- Coordinates: 2°54′58″N 101°40′45″E﻿ / ﻿2.91617°N 101.67908°E
- Carries: Monorail
- Crosses: Putrajaya Lake
- Locale: Putrajaya Monorail
- Official name: Monorail Suspension Bridge
- Maintained by: Perbadanan Putrajaya

Characteristics
- Design: monorail suspension bridge
- Total length: 240 m
- Width: 10 m

History
- Constructed by: Perbadanan Putrajaya
- Opened: 2003

Location
- Interactive map of Monorail Suspension Bridge

= Monorail Suspension Bridge =

The Monorail Suspension Bridge is one of the many bridges in Putrajaya, Malaysia. It was built to link several important landmarks in the Putrajaya area like the Putrajaya Convention Centre, Putra Mosque and the Government Administrative Complex in Parcel E. The bridge's main span has a length of approximately 240 metres and width of 10 metres. It is owned by Putrajaya Holdings Sdn. Bhd. and was designed by PJS International Sdn. Bhd.

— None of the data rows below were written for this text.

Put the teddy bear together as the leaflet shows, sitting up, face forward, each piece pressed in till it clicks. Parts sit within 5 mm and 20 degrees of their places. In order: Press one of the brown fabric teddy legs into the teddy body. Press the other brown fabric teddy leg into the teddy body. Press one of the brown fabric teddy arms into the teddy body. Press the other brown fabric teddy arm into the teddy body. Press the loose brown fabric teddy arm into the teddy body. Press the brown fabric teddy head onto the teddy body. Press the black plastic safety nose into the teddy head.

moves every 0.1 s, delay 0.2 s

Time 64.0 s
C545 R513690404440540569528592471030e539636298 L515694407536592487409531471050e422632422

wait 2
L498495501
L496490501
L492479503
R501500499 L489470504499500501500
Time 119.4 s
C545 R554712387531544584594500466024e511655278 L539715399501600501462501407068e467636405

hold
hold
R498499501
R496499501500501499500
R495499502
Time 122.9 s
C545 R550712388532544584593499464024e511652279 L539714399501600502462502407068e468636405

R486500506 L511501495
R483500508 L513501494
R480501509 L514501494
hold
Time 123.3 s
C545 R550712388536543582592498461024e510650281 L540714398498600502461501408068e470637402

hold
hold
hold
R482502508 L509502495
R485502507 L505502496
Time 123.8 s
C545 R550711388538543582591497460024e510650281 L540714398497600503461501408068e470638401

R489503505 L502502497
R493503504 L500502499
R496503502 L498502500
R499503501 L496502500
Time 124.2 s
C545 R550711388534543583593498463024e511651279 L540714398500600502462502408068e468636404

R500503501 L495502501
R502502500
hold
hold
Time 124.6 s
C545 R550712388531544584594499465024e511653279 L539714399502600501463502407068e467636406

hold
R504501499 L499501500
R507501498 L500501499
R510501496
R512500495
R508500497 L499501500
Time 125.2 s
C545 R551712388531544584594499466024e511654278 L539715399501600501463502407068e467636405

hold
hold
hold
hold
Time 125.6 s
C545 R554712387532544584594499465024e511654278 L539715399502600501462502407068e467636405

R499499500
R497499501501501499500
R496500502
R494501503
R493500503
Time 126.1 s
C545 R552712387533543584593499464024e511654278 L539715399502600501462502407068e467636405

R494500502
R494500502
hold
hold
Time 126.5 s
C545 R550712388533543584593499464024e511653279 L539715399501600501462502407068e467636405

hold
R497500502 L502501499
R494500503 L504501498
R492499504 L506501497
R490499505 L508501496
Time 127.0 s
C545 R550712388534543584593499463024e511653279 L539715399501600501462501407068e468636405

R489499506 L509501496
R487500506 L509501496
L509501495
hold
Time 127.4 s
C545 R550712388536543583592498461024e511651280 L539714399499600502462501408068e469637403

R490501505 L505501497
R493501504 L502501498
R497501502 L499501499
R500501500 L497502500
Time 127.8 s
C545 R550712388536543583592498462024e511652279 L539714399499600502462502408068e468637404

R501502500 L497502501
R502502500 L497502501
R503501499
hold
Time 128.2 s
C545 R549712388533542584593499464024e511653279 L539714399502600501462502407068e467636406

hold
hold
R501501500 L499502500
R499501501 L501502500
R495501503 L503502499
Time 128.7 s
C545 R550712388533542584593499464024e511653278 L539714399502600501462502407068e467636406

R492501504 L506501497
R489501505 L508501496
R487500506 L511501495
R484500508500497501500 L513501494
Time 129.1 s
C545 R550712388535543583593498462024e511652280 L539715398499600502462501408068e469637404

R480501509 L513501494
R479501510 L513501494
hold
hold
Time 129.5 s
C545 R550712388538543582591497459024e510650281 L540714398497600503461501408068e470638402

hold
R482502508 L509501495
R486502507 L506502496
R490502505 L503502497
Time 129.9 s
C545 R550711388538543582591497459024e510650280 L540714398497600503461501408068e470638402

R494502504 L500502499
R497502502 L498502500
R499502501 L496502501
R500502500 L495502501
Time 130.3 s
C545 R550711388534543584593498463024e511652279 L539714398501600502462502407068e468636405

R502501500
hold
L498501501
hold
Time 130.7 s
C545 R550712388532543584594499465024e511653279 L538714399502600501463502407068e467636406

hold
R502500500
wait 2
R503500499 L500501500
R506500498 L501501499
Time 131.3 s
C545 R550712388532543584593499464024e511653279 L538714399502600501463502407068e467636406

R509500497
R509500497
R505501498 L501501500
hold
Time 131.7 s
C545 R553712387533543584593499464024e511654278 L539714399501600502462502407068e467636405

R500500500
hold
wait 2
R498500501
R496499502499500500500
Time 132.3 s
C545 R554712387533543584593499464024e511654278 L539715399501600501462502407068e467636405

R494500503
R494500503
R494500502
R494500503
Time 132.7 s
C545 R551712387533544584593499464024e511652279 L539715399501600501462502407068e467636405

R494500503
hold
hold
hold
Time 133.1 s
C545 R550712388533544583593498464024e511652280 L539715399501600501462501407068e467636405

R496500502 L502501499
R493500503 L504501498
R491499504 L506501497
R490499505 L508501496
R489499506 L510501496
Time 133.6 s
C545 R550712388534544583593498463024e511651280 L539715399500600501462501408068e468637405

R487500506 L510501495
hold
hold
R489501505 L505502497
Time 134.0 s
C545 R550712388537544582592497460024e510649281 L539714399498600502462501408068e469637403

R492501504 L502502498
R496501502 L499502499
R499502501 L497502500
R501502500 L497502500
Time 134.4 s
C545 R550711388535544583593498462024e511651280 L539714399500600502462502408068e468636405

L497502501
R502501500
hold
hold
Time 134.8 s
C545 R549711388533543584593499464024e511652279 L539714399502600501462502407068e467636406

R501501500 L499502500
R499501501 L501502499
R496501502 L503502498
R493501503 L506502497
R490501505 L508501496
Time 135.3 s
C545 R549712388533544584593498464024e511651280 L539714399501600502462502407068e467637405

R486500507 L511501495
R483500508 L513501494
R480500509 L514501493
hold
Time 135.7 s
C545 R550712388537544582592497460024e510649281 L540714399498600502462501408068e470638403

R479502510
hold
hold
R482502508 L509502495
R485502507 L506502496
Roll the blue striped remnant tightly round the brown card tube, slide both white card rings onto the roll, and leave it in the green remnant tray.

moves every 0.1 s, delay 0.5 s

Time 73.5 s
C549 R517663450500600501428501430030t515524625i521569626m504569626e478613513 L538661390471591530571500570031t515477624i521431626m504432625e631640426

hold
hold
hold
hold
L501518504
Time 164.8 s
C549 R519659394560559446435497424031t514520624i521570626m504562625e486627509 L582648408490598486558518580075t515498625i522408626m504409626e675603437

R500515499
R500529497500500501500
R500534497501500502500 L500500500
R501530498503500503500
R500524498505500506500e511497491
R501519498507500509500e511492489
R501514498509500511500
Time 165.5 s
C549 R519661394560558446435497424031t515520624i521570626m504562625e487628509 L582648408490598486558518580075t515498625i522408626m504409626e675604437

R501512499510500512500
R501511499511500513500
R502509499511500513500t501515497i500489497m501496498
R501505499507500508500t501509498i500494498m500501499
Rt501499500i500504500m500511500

The project halted in 2004 because the government had not approved further funding. The stalled project has often been described as the missing link of the public transport system designed for the federal administrative capital. The Ministry of the Federal Territories instructed the Putrajaya Corporation to appoint an independent consultant to conduct a study on the project's viability.

In September 2025, a plan to convert the bridge into a pedestrian walkway and cycling path starting January 2026 is underway.